Oklahoma Wesleyan University: A Student-First Overhaul of Pre-Collections
Similarly, Oklahoma Wesleyan University (OKWU) embraced clarity, fairness, and flexibility as defining pillars of how they engage students in financial hardship. Their transformation of pre-collections, or, the time in the billing cycle after accounts are past-due and before they’re sent to traditional collections, not only improved recovery but strengthened student confidence, demonstrating the link between student-centered practices and institutional health.
As highlighted here, OKWU’s approach proves that institutions don’t have to choose between financial outcomes and student well-being. They can achieve both.
Across the country, the institutions outperforming their peers are the ones rethinking how they serve students, how they communicate about costs, and how they reduce friction around the financial experience.
These success stories aren’t outliers. They are signals.
The Divide is Growing. Innovation is the Difference.
When you zoom out, higher ed’s “two realities” reveal a simple truth:
- Institutions sticking to legacy processes and tools are struggling.
- Institutions modernizing the student experience are growing.
Innovation—especially around financial transparency, pricing clarity, flexible payment pathways, and student support—is no longer a differentiator. It’s the dividing line.
The demographic cliff doesn’t hit every institution equally. The value narrative doesn’t land evenly. The pressures are uneven, but so are the results.

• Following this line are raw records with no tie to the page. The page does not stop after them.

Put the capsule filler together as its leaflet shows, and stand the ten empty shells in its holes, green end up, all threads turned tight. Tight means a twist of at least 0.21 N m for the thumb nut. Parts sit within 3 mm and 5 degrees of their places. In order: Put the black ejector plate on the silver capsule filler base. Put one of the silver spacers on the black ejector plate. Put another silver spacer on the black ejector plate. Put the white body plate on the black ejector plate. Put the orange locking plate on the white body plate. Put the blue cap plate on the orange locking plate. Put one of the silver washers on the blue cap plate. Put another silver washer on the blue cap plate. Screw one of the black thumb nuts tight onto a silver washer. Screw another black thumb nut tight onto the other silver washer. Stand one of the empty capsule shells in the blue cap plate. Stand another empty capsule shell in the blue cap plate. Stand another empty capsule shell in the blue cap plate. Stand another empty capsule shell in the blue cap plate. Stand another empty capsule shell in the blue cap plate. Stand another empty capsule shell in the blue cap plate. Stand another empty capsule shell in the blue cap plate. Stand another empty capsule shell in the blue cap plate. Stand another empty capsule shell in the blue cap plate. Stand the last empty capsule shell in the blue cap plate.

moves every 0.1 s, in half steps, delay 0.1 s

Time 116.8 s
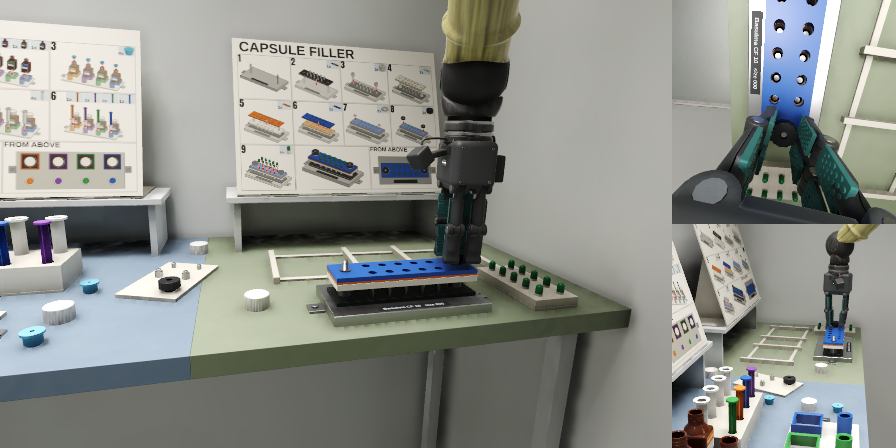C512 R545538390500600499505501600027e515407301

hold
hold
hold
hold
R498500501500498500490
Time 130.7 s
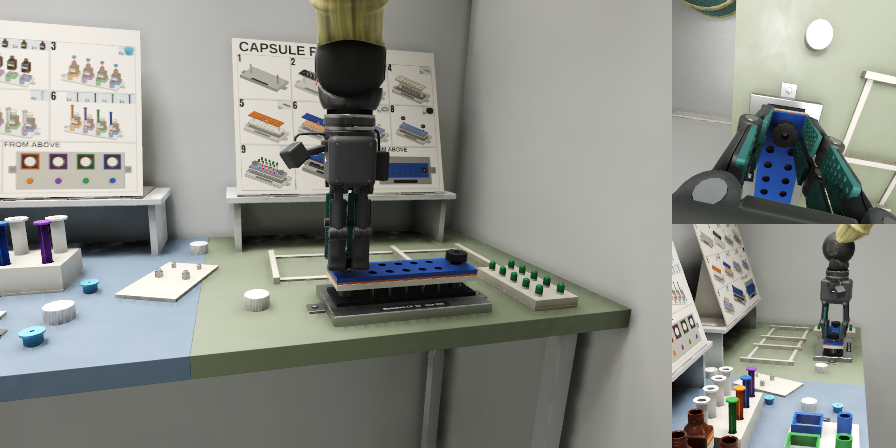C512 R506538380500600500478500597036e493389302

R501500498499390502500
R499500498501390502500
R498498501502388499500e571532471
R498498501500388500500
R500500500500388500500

Colleges that embrace modernization are creating environments where students find degree pathways that interest them, feel informed, supported, and confident. And confidence translates to enrollment, persistence, and institutional health.

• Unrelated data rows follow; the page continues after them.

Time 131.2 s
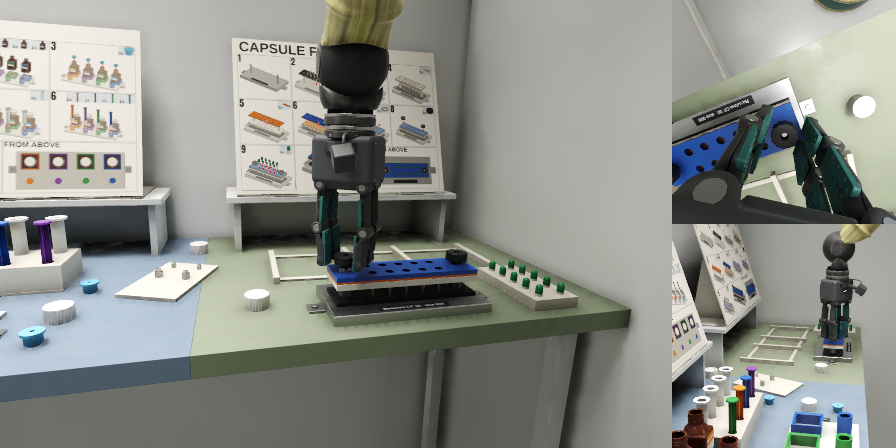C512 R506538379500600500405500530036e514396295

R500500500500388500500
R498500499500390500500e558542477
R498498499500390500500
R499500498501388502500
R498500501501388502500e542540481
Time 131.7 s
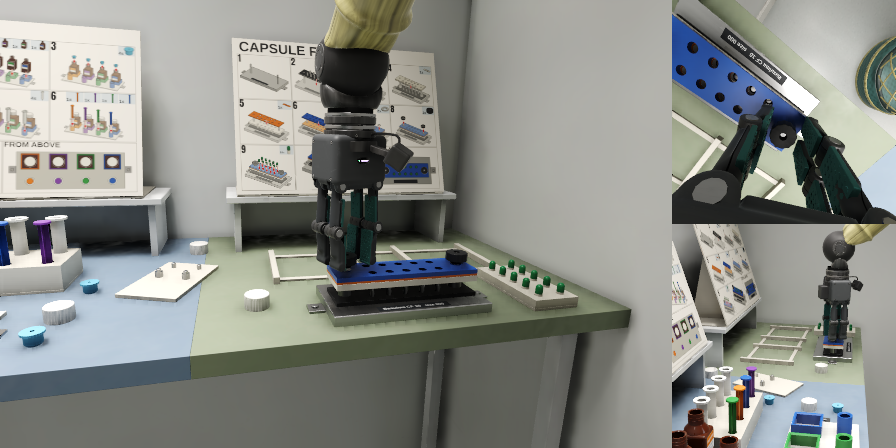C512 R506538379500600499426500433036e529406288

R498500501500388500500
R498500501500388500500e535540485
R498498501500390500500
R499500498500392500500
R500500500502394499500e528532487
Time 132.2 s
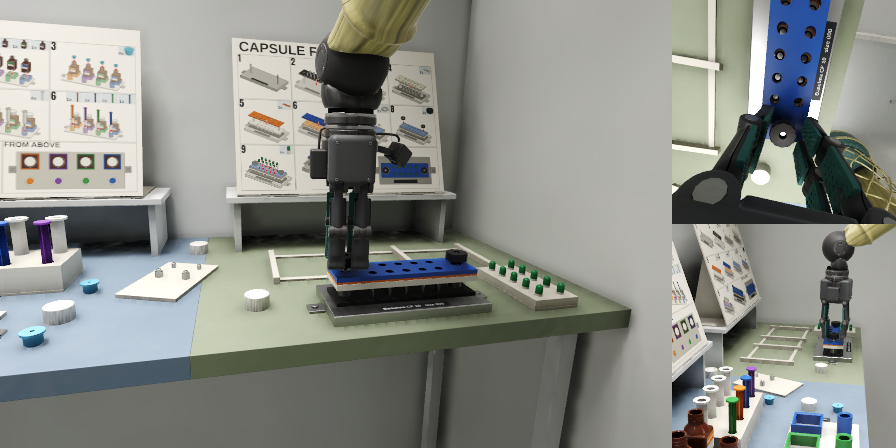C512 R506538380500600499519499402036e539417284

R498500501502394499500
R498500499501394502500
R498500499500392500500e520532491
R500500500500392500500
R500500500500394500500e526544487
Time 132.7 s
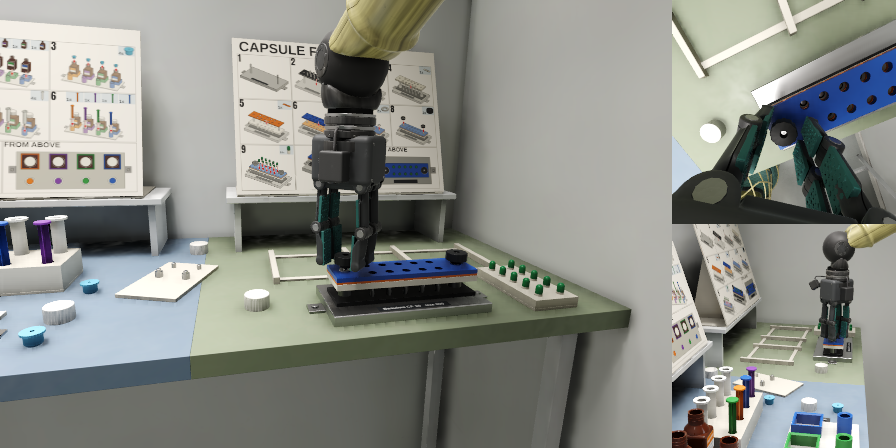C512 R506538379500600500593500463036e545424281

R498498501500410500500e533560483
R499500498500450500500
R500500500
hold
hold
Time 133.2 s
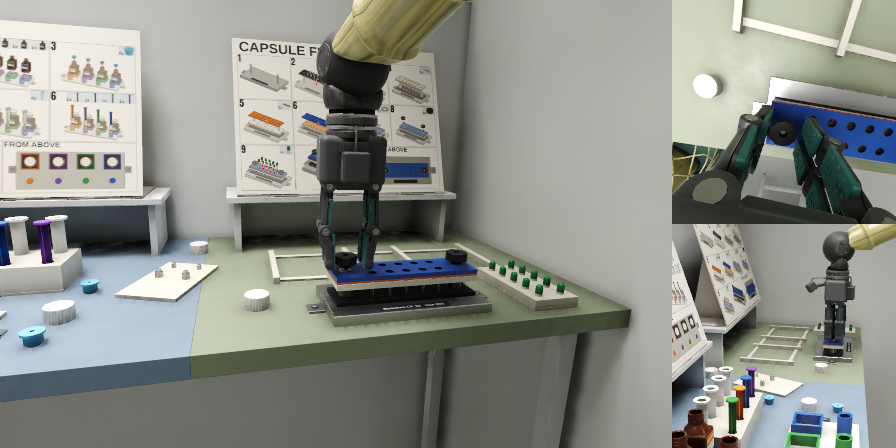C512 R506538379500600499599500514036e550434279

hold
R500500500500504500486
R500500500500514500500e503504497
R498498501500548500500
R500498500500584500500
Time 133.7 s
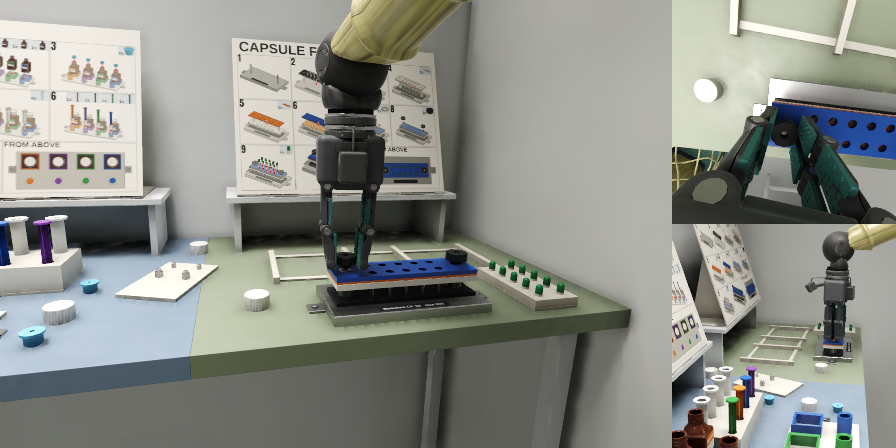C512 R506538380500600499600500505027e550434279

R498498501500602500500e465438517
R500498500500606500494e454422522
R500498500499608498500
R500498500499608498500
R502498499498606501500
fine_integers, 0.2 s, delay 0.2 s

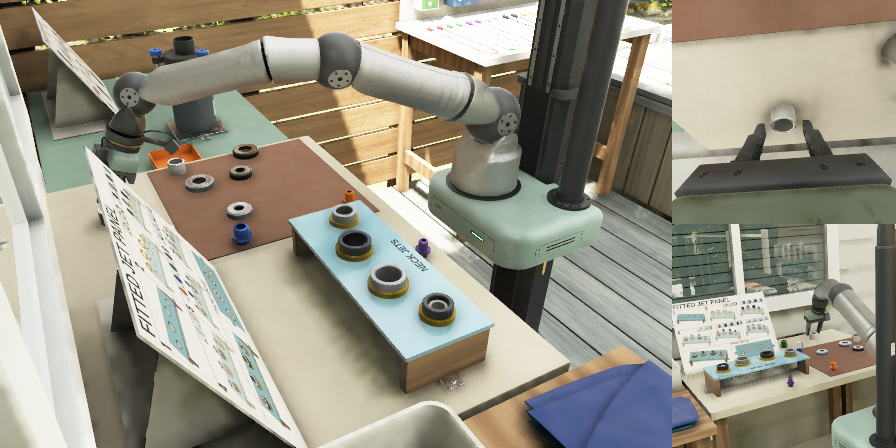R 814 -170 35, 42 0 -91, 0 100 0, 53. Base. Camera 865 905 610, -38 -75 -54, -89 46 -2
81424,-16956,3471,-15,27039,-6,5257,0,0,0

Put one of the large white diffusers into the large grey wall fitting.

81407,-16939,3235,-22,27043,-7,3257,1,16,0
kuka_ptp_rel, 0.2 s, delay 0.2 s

Meanwhile, institutions that postpone or avoid change find themselves more vulnerable to the very pressures highlighted in the Fitch outlook.
Where Higher Ed Goes From Here
Here at Meadow, we’ve sometimes been sheepish about being a “newer” kid on the block. Higher education leaders are often skeptical of non-legacy solutions. They come in promising the world and often underdeliver, and the stakes are high for poor choices in partners. But today we wear our newness with pride. We’re proud to facilitate innovation across the student financial experience (not to mention better enrollment outcomes) for over 300 institutional partners. Our newness is our competitive advantage: we were built for today’s students and the challenges facing higher education in 2026 and beyond.
The next few years will test the sector. Some institutions will transform; others may consolidate or close. But the narrative of inevitable decline misses what’s actually happening:
Higher ed is entering an era of reinvention, not collapse.
Students are demanding clarity, flexibility, and fairness. Institutions that listen and respond will be the ones shaping the future. And as APSU, OKWU, and others show, the payoff is real.
The path forward is clear:
Those who innovate will thrive. Those who don’t will struggle to survive.
Higher ed is rewriting itself in real time. The most successful institutions will be the ones bold enough to lead the change.